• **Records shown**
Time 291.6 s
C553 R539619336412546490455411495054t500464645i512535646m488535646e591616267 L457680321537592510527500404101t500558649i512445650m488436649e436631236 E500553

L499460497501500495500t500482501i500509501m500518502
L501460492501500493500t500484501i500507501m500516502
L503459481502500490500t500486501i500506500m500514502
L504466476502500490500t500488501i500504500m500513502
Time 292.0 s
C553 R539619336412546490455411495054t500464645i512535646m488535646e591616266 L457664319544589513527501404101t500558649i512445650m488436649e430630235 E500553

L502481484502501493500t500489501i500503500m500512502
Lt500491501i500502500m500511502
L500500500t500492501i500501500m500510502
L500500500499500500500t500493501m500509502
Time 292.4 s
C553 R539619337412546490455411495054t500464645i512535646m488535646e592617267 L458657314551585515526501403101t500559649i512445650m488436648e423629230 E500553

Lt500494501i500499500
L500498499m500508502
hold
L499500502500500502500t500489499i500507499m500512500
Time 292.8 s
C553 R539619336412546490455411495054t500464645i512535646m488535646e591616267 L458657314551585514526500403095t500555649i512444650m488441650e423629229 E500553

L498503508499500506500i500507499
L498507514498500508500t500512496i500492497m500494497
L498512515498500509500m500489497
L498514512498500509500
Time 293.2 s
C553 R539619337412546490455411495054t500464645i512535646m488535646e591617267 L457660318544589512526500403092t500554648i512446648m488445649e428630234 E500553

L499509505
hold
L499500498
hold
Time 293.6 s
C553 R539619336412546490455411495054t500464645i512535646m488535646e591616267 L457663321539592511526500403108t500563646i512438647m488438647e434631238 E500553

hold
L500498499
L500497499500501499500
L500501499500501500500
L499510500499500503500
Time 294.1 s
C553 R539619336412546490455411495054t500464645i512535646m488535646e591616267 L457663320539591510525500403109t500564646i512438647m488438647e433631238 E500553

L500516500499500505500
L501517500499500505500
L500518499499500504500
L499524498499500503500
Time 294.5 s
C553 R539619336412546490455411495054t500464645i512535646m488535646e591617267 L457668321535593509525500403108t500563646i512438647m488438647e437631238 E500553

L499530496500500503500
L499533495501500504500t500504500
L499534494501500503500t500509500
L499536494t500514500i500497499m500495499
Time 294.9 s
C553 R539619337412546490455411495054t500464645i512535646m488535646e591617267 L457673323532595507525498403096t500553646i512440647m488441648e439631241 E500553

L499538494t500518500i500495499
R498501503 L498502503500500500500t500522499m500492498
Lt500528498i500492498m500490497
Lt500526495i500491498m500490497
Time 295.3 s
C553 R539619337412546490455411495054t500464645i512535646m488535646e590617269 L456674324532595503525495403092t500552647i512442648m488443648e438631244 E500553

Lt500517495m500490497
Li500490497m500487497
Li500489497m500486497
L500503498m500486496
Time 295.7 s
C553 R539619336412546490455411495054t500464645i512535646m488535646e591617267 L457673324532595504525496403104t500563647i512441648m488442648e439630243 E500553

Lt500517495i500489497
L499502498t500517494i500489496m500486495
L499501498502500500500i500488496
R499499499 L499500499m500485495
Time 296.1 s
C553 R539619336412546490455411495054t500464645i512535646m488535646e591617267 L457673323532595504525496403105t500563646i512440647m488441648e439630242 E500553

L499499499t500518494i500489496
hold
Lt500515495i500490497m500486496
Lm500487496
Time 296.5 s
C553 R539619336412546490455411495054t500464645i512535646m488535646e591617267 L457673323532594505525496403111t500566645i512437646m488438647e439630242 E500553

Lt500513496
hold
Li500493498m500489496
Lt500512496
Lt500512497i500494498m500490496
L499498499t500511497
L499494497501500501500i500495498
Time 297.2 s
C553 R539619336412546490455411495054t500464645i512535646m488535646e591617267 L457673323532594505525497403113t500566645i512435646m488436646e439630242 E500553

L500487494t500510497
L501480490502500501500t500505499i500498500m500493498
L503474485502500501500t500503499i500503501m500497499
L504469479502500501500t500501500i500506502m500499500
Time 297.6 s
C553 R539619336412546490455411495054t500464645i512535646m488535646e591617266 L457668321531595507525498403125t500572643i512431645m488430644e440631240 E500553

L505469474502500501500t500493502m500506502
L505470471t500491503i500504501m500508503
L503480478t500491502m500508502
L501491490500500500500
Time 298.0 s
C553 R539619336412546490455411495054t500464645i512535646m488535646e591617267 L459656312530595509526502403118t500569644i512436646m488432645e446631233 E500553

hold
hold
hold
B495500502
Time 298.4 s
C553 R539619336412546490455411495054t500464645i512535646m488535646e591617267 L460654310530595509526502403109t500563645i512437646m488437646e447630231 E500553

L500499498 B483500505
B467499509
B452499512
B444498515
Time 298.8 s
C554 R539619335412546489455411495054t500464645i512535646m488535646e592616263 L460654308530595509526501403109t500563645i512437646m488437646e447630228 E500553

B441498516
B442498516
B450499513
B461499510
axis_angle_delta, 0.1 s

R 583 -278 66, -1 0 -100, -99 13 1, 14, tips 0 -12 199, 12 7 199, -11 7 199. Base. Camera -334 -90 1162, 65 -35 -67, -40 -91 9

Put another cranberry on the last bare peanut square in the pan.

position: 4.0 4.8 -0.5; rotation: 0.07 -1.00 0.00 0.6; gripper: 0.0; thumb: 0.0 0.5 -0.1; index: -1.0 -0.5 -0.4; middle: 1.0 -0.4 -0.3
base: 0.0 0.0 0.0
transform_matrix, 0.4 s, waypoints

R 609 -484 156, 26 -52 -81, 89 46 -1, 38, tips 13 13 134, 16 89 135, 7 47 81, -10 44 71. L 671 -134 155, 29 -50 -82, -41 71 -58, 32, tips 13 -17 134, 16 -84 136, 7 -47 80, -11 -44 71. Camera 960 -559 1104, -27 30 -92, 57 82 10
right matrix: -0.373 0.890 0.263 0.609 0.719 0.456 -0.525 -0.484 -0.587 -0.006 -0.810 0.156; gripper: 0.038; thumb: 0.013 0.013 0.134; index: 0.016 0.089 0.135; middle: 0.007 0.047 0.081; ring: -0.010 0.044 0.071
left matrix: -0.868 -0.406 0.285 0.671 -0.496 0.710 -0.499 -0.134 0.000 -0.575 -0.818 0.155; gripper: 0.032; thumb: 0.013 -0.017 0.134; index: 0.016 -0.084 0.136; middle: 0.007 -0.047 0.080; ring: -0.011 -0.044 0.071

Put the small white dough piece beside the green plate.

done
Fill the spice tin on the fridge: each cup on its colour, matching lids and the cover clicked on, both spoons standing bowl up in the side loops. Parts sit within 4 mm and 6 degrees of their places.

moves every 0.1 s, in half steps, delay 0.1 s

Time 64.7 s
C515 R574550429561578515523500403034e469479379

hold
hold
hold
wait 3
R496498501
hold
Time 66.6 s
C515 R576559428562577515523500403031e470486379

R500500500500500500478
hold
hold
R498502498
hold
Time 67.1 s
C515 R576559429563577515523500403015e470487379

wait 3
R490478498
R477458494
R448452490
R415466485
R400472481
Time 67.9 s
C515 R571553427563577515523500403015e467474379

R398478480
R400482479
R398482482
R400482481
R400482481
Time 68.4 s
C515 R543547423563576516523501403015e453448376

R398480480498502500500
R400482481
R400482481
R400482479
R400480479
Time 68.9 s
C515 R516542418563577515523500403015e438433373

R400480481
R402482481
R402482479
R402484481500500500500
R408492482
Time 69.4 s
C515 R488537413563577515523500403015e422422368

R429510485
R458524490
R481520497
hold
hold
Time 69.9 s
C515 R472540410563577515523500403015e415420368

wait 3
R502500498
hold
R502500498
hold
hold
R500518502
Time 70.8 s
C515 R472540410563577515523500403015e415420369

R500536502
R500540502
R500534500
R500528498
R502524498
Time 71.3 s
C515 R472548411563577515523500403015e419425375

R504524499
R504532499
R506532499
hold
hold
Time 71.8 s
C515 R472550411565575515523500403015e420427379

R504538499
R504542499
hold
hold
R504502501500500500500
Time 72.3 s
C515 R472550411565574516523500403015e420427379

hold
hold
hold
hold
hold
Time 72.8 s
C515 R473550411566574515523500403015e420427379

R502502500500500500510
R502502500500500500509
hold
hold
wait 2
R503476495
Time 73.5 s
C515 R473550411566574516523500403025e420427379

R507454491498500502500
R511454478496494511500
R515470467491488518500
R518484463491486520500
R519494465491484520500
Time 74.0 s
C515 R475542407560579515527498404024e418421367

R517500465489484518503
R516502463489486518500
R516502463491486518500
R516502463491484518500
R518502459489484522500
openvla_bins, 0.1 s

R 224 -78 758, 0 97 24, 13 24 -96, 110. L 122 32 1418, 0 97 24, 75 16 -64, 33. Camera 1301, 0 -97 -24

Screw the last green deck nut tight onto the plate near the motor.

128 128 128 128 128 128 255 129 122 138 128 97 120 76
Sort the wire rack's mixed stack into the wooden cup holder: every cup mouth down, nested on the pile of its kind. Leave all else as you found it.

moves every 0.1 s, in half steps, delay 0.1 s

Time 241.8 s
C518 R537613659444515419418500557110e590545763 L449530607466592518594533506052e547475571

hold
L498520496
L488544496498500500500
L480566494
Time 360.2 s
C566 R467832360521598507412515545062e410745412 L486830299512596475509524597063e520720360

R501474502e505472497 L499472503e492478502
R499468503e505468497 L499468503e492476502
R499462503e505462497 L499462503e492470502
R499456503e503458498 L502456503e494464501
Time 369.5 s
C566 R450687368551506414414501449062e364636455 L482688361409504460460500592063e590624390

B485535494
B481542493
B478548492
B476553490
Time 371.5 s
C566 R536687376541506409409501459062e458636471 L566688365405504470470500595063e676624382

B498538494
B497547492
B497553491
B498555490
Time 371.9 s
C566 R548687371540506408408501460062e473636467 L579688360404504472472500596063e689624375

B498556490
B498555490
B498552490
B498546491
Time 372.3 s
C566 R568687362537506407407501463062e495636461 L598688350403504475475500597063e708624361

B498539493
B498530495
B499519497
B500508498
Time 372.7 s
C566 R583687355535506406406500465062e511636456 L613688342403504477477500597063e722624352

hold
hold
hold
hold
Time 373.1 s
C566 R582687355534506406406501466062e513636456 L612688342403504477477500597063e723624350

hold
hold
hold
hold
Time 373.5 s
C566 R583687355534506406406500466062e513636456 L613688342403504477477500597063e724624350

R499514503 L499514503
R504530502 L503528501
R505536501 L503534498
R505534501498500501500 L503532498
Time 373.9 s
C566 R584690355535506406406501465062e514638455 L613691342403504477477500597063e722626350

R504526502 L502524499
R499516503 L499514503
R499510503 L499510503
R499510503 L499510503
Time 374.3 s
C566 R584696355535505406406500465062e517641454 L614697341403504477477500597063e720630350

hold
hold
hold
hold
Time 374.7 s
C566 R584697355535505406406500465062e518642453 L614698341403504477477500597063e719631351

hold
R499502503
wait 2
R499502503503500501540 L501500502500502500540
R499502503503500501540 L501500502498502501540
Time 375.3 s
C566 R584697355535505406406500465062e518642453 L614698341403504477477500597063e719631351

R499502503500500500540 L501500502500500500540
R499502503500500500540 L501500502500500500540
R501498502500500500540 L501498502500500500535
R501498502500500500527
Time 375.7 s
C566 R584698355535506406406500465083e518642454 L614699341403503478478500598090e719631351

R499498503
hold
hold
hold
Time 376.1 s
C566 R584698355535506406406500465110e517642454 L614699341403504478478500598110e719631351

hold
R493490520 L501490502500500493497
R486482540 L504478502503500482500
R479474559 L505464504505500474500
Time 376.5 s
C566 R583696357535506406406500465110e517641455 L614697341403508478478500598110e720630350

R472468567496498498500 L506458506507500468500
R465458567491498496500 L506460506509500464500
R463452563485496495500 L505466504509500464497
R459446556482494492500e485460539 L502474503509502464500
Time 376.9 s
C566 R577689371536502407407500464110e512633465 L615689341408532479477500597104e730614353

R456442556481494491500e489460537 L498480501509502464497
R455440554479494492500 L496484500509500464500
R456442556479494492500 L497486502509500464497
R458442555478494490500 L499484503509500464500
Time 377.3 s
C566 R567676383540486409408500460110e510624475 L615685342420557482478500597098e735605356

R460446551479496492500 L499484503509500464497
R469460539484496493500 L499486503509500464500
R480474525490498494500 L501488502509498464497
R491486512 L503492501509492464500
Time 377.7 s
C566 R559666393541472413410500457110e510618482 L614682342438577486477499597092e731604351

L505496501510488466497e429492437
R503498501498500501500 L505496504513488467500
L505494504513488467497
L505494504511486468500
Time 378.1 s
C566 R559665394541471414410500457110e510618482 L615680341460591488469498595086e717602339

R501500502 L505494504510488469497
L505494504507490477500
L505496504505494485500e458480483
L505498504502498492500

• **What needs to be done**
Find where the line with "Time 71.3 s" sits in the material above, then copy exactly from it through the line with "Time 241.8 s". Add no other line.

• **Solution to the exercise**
Time 71.3 s
C515 R472548411563577515523500403015e419425375

R504524499
R504532499
R506532499
hold
hold
Time 71.8 s
C515 R472550411565575515523500403015e420427379

R504538499
R504542499
hold
hold
R504502501500500500500
Time 72.3 s
C515 R472550411565574516523500403015e420427379

hold
hold
hold
hold
hold
Time 72.8 s
C515 R473550411566574515523500403015e420427379

R502502500500500500510
R502502500500500500509
hold
hold
wait 2
R503476495
Time 73.5 s
C515 R473550411566574516523500403025e420427379

R507454491498500502500
R511454478496494511500
R515470467491488518500
R518484463491486520500
R519494465491484520500
Time 74.0 s
C515 R475542407560579515527498404024e418421367

R517500465489484518503
R516502463489486518500
R516502463491486518500
R516502463491484518500
R518502459489484522500
openvla_bins, 0.1 s

R 224 -78 758, 0 97 24, 13 24 -96, 110. L 122 32 1418, 0 97 24, 75 16 -64, 33. Camera 1301, 0 -97 -24

Screw the last green deck nut tight onto the plate near the motor.

128 128 128 128 128 128 255 129 122 138 128 97 120 76
Sort the wire rack's mixed stack into the wooden cup holder: every cup mouth down, nested on the pile of its kind. Leave all else as you found it.

moves every 0.1 s, in half steps, delay 0.1 s

Time 241.8 s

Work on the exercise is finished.